Polya -- How to Solve it


(polya): George Polya, How to Solve It: A New Aspect of Mathematical Method, Princeton University Press, Paperback 0-691-02356-5 (USA).

This is worth reading just for the entry under the heading "Mathematics Professor, Traditional". The book lays out a program for solving problems and proving results. It has been known to increase grades a whole point. It balances rigor and creativity in an effective procedure. Polya suggests using four phases to solve problems:


1. Understand the problem
2. Work out a plan for a solution
3. Carry out your plan
4. Review the result

In the first step you get a very clear idea of what you have been given and what your goal is and invent some notation. In the planning phase, use plausible, analogical, and even lateral (debono)thinking. Carrying out the plan is made of rigorous and formal steps.
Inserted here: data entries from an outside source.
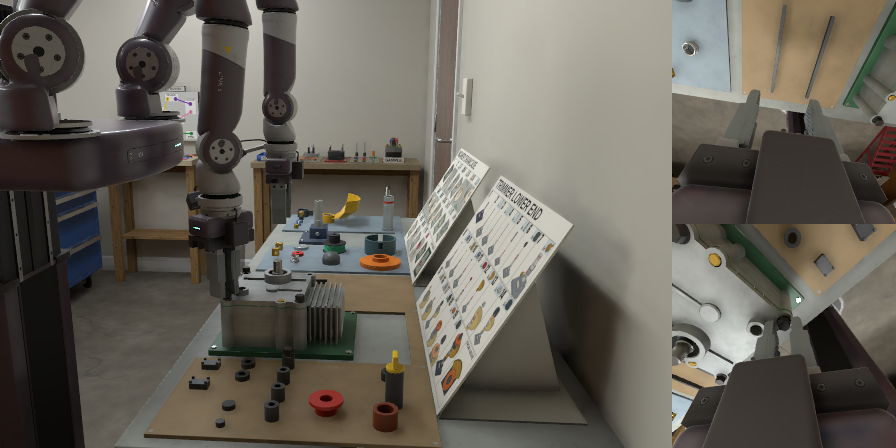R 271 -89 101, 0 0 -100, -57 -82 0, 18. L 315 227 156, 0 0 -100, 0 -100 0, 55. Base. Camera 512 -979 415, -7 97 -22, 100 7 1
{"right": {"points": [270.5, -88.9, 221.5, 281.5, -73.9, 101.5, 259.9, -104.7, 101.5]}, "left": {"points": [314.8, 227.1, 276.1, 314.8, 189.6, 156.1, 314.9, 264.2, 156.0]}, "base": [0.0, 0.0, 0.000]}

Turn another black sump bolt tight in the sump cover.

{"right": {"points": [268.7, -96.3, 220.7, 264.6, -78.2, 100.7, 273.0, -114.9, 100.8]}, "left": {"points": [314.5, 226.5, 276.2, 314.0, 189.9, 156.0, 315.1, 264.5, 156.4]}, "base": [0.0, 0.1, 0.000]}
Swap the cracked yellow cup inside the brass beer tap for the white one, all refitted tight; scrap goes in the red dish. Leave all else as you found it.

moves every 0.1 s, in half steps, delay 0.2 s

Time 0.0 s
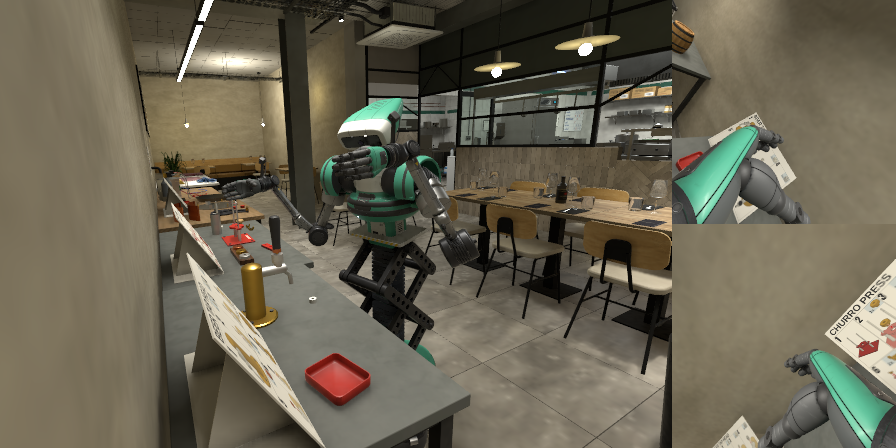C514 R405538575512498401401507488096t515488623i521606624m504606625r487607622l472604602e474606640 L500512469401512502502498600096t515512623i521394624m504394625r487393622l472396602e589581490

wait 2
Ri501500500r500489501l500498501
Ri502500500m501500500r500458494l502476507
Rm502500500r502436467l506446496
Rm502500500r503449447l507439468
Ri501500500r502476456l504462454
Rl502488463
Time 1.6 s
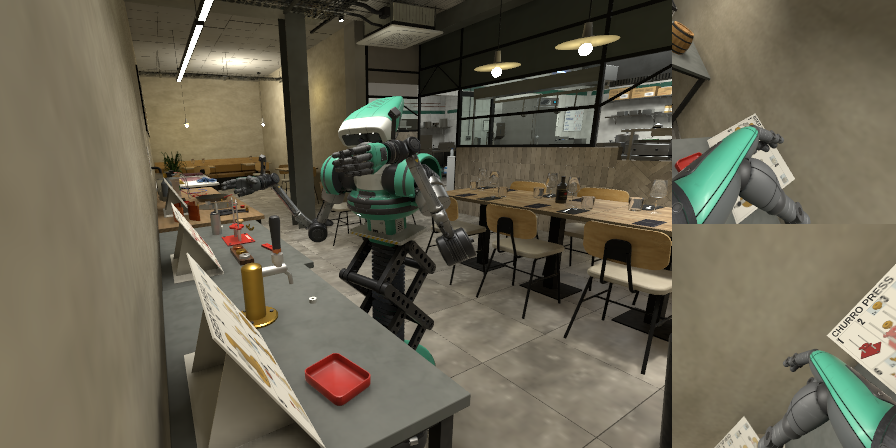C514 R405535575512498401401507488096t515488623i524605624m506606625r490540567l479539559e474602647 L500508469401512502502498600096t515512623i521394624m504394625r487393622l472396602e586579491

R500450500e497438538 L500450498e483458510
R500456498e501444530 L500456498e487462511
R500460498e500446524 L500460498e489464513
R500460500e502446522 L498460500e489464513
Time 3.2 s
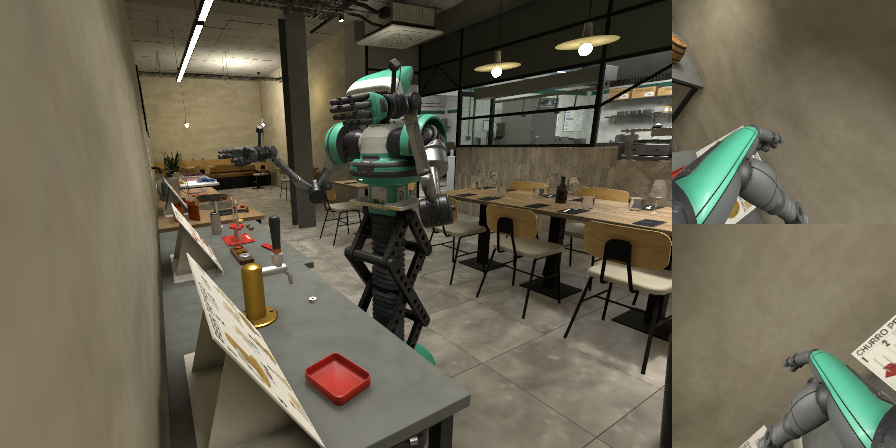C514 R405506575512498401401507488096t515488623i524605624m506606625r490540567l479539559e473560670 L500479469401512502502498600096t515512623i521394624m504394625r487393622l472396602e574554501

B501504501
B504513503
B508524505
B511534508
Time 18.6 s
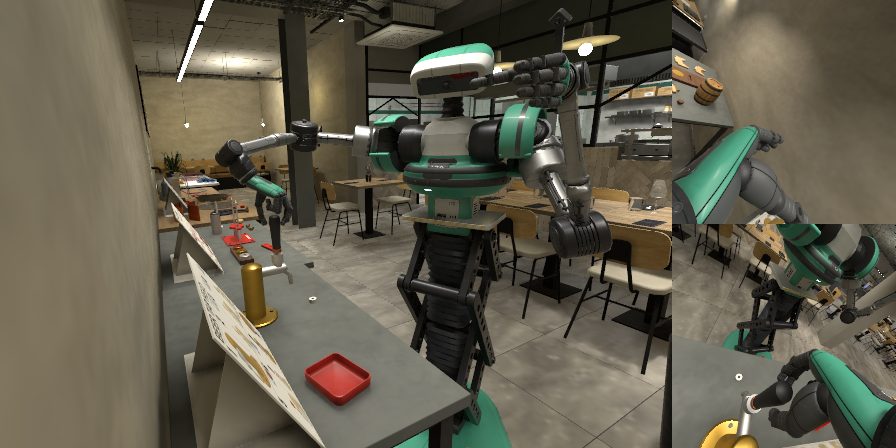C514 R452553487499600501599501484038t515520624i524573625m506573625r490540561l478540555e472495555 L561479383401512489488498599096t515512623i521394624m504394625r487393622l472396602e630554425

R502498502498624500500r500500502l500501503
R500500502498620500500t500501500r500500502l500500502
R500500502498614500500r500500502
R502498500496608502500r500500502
But he thinks we should aim for steps that are both intuitive and valid. In the last phase you look for ways to reuse the results and plans as well as improvements and variations to the solution.
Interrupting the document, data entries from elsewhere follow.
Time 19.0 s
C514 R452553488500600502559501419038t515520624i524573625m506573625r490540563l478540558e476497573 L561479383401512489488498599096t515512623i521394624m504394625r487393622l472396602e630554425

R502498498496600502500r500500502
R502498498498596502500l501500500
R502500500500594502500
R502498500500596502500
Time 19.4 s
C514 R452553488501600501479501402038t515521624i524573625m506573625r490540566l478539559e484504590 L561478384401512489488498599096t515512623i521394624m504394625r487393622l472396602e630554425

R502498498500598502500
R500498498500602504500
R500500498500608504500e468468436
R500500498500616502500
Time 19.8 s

For more details on Polya's framework for problem solving see [ ../samples/polya.html ] which is my reduction/expansion/editing of his scheme.

In the MATHS language the Net construct can be used for setting up a collection of givens and a goal and then working out a plan:

 		.Net

 		 name::type=given, meaning.

 		...

 		 (given)|- property.

 		...

 		 (goal): property.

 		...

 		.Close.Net

Conceptual Block Busting

Wayne Wyckelgreen, Conceptual BlockBusting,??

How and why we get stuck, and how to get unstuck. Full of practical ways of thinking around problems.

Lateral Thinking


(debono): Edward De Bono Just about everything Dr. De Bono has written is easy to understand. It de-mystifies how your brain works and how to use it. He shows how ideas can be created, modified, and put to use.

See [ http://www.debono.ws ] as a starting point.

Three Kinds of Inference

Sadly the following book [SebeokEco83] is not easy to understand and sometimes tends to mystify you... but it does define the way we tend to think quite well while writing about Sherlock Holmes, Charles Pierce, and C. August Dupin.

According to [SebeokEco83] we can distinguish three kinds of inference that people, detectives, doctors, scientists, philosophers, etc. tend to make. Only the first of these is valid We start by labeling three statements:
(Rule): All the beans from this bag are white.
(Case): These beans are from this bag.
(Result): These beans are white. Here are three types of inference... written in the MATHS format

	(premises)|- conclusion.

---



1. (Deduction): (Rule, Case)|-Result.
   
2. (Induction): (Case, Result)|-Rule.
   
3. (Abduction): (Rule, Result)|-Case.

---

Which do you think is "common sense"? Which would you trust most? Which one do you find Sherlock Holmes using in just about every case?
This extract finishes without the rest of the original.